Tout le monde pense que le président ivoirien est un pion de la France qui met en application tout ce que Macron dit et que le président ghanéen est plus francophile et exécute à la lettre les demandes de la France. La question que le journaliste se pose est de savoir si le Togo peut aller à l’encontre de la France dans cette affaire. Pour lui, si le Togo le fait, alors c’est un choix de sortir de la tutelle de la France qui a créé le régime de Faure. ‘’Une telle démarche est un parricide’’, dit-il en ajoutant que sans la France, Faure ne serait pas au pouvoir à ce jour.

De tout ce qui précède, le journaliste d’investigation, Ferdinand Ayité pense qu’il y aurait “quelque chose de flou qui se joue dans cette affaire’’. “Pourquoi le Togo a fait la diplomatie de couloir et tente d’arracher le problème malien des mains du président ghanéen qui est le président en exercice de la CEDEAO ?’’, s’est-il interrogé.

Selon jeune Afrique, les relations entre le président ghanéen et togolais ne sont plus au beau fixe, au point que le Ghana soupçonne le Togo de lui jeter des peaux de banane dans la crise malienne.  Sur la question, Luc Abaki préfère observer le Mali comme quelqu’un qui se noie et est prêt à attraper n’importe quel support pour sortir la tête de l’eau et à partir du moment où les Maliens n’ont pas d’interlocuteur dans la sous-région, on peut aisément comprendre que s’il y a quelqu’un qui s’ouvre à eux, leur problème n’est pas de savoir quels sont les problèmes ou les faiblesses dont souffre ce dernier, mais de savoir s’il peut effectivement intercéder pour eux auprès de la CEDEAO.

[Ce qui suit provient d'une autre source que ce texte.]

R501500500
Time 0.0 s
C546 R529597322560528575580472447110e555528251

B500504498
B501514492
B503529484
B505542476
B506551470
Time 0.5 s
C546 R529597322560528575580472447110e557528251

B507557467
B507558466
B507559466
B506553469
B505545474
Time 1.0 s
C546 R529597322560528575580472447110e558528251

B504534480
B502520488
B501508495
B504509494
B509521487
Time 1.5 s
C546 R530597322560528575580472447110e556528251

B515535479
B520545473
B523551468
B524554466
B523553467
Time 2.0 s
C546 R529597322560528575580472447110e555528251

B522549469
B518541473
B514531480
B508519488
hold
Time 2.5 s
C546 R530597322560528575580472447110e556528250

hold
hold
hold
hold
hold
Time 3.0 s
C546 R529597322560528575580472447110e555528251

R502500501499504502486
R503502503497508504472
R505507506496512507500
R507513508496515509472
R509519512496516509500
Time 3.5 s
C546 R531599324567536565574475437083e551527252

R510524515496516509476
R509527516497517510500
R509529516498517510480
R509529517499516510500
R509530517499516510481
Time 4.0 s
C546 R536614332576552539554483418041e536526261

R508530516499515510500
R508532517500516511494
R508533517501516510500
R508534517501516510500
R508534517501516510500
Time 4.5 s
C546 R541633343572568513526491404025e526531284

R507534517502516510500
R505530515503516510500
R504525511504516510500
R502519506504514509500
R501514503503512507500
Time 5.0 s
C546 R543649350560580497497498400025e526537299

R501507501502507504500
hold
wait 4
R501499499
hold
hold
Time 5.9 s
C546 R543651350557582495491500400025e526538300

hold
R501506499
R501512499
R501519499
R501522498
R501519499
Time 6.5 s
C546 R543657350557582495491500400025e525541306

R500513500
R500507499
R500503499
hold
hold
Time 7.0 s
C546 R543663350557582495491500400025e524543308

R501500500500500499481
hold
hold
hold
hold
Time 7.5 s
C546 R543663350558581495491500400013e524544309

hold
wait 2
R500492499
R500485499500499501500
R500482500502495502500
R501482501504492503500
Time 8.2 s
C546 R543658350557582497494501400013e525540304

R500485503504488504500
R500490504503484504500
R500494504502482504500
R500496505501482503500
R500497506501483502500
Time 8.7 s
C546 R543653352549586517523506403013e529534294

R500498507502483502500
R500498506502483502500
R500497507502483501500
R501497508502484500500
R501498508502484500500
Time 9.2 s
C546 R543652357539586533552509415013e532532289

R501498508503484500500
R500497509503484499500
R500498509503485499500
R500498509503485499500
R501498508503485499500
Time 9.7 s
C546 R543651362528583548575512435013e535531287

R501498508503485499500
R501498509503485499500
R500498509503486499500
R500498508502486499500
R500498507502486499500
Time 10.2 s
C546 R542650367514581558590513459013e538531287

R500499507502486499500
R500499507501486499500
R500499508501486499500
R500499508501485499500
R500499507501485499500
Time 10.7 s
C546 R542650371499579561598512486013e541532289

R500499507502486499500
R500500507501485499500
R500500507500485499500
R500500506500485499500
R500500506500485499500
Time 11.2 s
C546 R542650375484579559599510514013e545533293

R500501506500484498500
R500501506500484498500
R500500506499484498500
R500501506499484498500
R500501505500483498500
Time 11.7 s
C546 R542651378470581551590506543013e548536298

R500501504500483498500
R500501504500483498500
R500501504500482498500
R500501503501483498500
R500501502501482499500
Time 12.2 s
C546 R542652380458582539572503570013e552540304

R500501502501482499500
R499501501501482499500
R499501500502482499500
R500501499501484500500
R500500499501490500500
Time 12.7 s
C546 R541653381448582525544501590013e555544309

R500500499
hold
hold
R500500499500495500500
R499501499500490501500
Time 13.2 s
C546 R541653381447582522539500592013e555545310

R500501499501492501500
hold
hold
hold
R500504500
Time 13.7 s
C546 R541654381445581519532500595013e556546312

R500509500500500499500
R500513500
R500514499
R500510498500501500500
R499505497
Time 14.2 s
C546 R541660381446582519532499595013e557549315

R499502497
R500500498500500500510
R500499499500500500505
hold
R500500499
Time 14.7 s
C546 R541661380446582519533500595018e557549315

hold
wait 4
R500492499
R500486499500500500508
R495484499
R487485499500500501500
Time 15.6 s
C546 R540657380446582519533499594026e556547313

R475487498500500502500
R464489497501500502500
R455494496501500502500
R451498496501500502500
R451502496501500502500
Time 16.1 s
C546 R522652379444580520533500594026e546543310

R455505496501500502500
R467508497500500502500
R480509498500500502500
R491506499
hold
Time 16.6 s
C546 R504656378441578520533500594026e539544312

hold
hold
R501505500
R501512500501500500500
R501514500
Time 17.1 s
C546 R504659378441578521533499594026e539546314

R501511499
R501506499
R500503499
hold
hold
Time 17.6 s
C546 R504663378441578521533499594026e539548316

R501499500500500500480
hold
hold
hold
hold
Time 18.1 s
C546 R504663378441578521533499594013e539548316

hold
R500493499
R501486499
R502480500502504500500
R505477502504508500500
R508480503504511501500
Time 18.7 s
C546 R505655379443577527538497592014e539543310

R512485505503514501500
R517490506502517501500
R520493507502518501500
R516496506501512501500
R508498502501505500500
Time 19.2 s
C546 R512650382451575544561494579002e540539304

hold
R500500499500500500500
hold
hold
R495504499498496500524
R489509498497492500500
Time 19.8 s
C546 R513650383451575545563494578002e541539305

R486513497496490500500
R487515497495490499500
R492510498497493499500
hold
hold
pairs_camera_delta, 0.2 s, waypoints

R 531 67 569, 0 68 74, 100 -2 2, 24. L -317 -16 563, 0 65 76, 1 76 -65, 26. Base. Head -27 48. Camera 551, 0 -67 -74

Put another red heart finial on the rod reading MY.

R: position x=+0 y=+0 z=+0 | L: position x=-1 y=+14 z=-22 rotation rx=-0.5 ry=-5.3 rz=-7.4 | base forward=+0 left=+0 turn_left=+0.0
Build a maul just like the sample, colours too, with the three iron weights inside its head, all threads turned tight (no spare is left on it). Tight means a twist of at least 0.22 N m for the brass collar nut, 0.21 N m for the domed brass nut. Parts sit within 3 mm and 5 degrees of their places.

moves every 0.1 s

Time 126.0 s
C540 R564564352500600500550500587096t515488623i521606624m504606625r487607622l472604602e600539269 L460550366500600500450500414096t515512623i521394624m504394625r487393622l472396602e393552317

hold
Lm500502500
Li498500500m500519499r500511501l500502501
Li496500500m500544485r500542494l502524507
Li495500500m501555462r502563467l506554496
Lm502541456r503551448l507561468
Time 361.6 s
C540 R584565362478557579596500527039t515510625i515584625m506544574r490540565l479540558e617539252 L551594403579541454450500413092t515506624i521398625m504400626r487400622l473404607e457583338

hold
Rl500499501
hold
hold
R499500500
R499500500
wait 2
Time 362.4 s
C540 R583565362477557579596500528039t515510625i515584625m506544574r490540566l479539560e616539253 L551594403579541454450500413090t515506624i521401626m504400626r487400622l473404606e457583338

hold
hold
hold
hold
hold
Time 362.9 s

Toutefois, le journaliste togolais se convainc que le pouvoir de Lomé est à la recherche d’allier dans la région pour pérenniser son règne.

Il estime que le carburant du sentiment anti-français est instrumentalisé à des fins non avouées. Puisque de nos jours, si vous voulez avoir de la popularité en Afrique, et que vous vous mettez dans la position d’un antifrançais, tout le monde s’aligne derrière vous alors qu’il y a d’autres objectifs. “Si les colonels maliens sont vraiment des révolutionnaires, leurs parrains ne peuvent pas être le pouvoir togolais, parce que le Togo c’est le pays de coup d’État et des élections frauduleux’’, a clairement martelé le journaliste togolais.

Mais selon sa lecture, l’agenda du président Faure, c’est de se mettre dans la posture d’un chef d’État indispensable en tant que cadet des chefs d’État afin de négocier son cinquième mandat. “Faure veut être le Blaise Compaoré de la sous-région et son ministre des Affaires étrangères veut être le nouveau Bassolé’’.

Même si le souhait du journaliste est de voir la médiation de Faure trouver la solution à cette crise malienne, Ferdinand pense que d’ici quelques semaines, on verra clairement si c’est une “médiation ou une liaison pour faire autre chose’’.